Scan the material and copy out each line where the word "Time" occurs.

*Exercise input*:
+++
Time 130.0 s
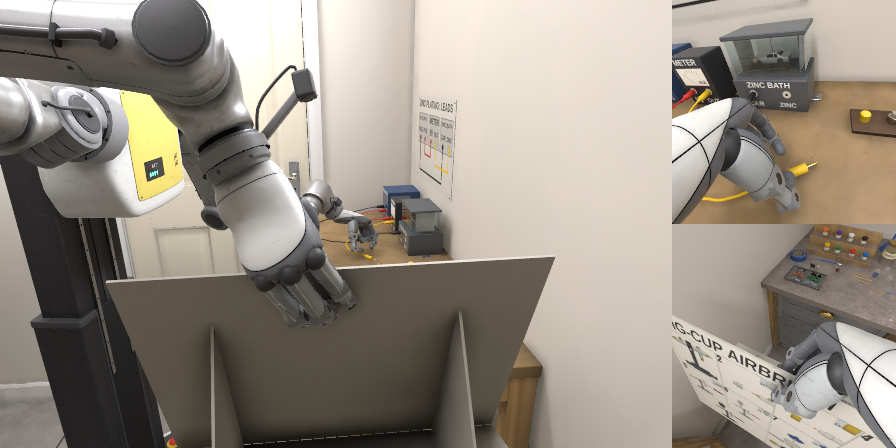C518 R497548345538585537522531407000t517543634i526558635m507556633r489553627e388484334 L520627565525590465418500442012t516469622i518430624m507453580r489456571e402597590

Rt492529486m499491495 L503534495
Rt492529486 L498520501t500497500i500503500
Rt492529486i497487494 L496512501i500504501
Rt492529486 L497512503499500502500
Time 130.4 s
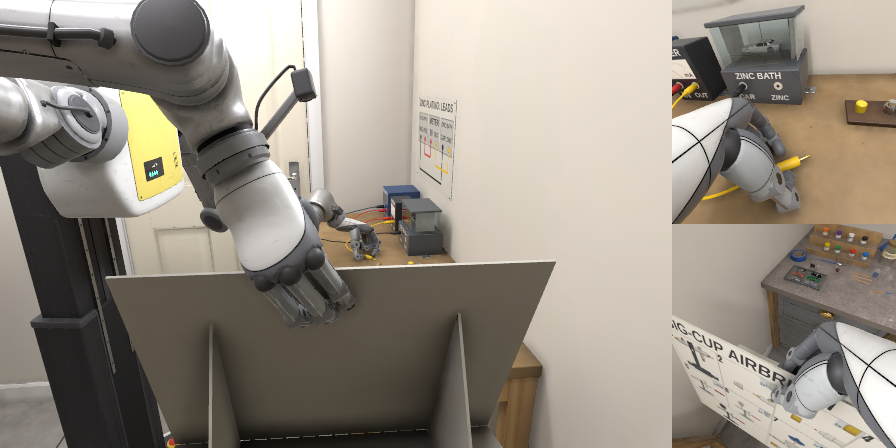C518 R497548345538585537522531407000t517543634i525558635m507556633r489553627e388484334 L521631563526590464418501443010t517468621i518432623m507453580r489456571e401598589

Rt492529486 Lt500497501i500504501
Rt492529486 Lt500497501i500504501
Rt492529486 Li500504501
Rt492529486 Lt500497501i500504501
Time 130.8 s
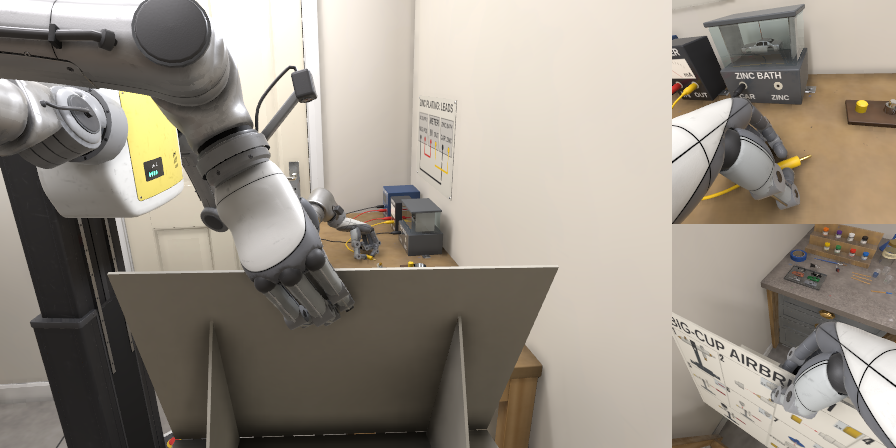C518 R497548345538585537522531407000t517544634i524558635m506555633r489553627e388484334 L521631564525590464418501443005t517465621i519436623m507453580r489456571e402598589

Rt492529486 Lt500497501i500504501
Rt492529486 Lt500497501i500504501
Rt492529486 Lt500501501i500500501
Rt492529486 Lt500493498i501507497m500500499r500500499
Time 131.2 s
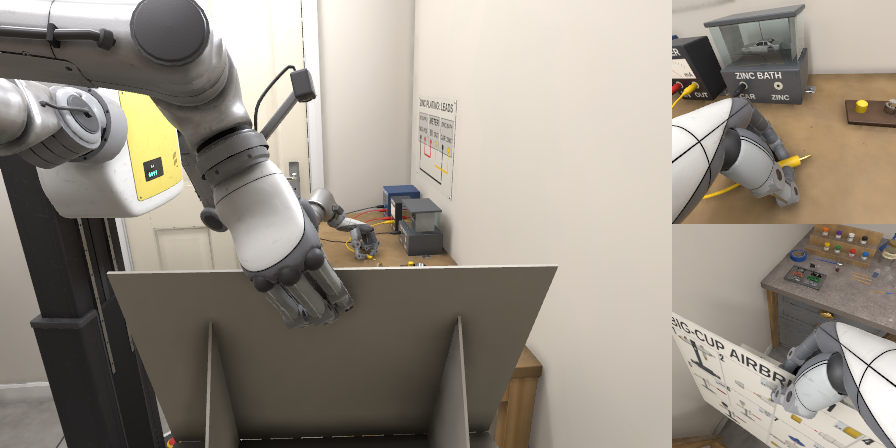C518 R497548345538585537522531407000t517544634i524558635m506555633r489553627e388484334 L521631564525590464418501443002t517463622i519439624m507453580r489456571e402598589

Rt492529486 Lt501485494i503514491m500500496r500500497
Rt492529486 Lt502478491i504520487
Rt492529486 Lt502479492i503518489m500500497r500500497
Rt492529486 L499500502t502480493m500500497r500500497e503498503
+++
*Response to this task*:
Time 130.0 s
Time 130.4 s
Time 130.8 s
Time 131.2 s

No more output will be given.